On 24.05.2016 04:35, Nick Coghlan wrote:
On 24 May 2016 at 05:33, R. David Murray
wrote: On the other hand, the fact that *all* in-block persistent object state gets restored on block abort, regardless of where the exception occurred, could be somewhat confusing to Python programmers.
It occurs to me that you may want to talk to Mike Bayer and start digging into the way SQL Alchemy session objects work, as what you're describing here is starting to sound a *lot* like working with the SQL Alchemy ORM:
- you have stateful objects declared as classes (SQL Alchemy models) - you have volatile state in memory (the SQL Alchemy session) - you have transactional commits to persistent storage (also the session)
The difference would be that instead of working with a backing relational data store, you're working directly with persistent memory. It would also be interesting to see how much of this could be emulated with mmap and memoryview, permitting such code to have a slower fallback in cases where actual NVRAM wasn't available.
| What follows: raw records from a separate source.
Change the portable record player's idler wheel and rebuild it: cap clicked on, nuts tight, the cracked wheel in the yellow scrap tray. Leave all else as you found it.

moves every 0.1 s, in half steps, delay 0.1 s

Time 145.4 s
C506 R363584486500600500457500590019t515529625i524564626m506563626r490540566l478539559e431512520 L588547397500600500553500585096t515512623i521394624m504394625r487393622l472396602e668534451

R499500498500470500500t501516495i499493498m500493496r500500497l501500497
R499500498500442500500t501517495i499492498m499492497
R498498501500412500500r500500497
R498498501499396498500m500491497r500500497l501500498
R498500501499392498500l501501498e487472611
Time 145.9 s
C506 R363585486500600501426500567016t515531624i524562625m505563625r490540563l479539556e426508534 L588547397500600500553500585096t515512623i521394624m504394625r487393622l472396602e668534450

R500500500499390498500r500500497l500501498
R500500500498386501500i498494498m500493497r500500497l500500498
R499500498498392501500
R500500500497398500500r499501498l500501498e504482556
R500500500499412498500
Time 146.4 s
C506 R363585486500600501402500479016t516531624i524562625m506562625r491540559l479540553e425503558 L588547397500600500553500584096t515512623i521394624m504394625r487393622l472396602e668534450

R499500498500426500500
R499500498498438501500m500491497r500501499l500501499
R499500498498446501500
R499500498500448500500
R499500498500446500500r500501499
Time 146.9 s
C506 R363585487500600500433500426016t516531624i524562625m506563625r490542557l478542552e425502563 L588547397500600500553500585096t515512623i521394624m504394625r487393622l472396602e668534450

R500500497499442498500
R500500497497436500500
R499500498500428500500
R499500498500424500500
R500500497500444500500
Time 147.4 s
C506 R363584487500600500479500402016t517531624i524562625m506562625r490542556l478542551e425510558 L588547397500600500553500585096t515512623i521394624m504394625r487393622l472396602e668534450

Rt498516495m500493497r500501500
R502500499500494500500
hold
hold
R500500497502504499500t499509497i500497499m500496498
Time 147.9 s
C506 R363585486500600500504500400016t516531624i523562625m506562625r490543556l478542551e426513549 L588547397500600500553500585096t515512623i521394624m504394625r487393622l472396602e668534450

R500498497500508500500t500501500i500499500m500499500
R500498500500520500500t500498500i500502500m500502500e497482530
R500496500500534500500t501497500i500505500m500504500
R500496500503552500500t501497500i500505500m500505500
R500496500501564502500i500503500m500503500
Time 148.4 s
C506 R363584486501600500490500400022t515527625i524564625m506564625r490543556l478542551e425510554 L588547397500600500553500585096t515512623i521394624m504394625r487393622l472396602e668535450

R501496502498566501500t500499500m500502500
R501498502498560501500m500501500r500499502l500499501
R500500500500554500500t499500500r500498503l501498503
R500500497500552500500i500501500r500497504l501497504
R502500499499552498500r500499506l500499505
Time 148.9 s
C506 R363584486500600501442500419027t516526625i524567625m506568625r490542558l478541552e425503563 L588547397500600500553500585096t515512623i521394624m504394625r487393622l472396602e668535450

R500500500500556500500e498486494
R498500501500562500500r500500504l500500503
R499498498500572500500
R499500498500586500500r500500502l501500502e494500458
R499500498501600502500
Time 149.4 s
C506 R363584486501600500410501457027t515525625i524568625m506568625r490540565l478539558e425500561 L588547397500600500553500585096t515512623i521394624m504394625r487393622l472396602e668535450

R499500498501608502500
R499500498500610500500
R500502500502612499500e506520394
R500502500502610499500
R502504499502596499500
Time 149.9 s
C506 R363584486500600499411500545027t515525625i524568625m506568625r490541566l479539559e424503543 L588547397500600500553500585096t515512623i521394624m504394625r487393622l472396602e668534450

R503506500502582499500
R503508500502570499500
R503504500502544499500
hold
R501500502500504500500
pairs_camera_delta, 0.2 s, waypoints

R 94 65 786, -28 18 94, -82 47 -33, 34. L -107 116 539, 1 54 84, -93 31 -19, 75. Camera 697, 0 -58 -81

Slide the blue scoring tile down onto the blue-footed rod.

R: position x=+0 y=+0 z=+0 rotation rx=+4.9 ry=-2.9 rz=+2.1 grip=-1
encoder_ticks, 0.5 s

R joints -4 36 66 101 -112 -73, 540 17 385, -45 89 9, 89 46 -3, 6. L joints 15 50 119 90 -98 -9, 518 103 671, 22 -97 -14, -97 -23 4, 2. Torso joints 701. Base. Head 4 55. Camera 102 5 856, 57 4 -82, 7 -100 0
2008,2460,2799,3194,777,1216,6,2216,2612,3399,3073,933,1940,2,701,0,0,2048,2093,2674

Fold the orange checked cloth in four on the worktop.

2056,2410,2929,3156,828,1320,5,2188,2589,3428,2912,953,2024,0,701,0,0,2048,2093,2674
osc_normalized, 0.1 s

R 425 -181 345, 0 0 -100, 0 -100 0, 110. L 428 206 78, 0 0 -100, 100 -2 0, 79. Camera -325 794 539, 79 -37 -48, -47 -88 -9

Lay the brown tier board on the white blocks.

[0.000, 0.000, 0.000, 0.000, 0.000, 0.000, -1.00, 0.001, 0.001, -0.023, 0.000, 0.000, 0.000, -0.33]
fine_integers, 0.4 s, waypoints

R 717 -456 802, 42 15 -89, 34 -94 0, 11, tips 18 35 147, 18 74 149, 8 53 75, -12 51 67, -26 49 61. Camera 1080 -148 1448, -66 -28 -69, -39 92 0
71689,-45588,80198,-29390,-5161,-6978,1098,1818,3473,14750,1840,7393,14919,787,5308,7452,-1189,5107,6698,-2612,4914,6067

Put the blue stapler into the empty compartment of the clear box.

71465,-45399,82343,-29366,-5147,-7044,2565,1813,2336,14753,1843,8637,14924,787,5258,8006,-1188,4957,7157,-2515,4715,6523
SQLAlchemy relies on underlying Python DB-API modules to work with the database, so in addition to the above you also have state in objects of those DB-API modules and these usually reference objects or buffers in the low-level database interface libraries to which Python has no direct access. As soon as you have memory in use which is not fully managed by Python, I don't think there's any way to implement transactions on memory in a meaningful way. The possible side effect in the unmanaged blocks would render such transactions meaningless, since a rollback in those would still leave you with the changes in the unmanaged blocks (other parts of the system). Now, back on topic: for writing to NVRAM, having a transaction mechanism in place does make sense, but it would have to be clear that only the bits stored in NVRAM are subject to the transaction. The reason here being that a failure while writing to NVRAM could potentially cause your machine to no longer boot. For volatile RAM, at worst, the process will die, but not have much effect on other running parts of the system, so there is less incentive to have transactions (unless, of course, you are deep into STM and want to work around the GIL :-)). Given that Armin Rigo has been working on STM for years, I'd suggest to talk to him about challenges and solutions for transactions on memory. My take on all this would be to work with NVRAM as block rather than single memory cells: allocate a lock on the NVRAM block try: copy the block into DRAM run manipulations in DRAM block write back DRAM block finally: release lock on NVRAM block so instead of worrying about a transaction failing while manipulating NVRAM, you only make sure that you can lock the NVRAM block and provide an atomic "block write to NVRAM" functionality. -- Marc-Andre Lemburg eGenix.com Professional Python Services directly from the Experts (#1, May 24 2016)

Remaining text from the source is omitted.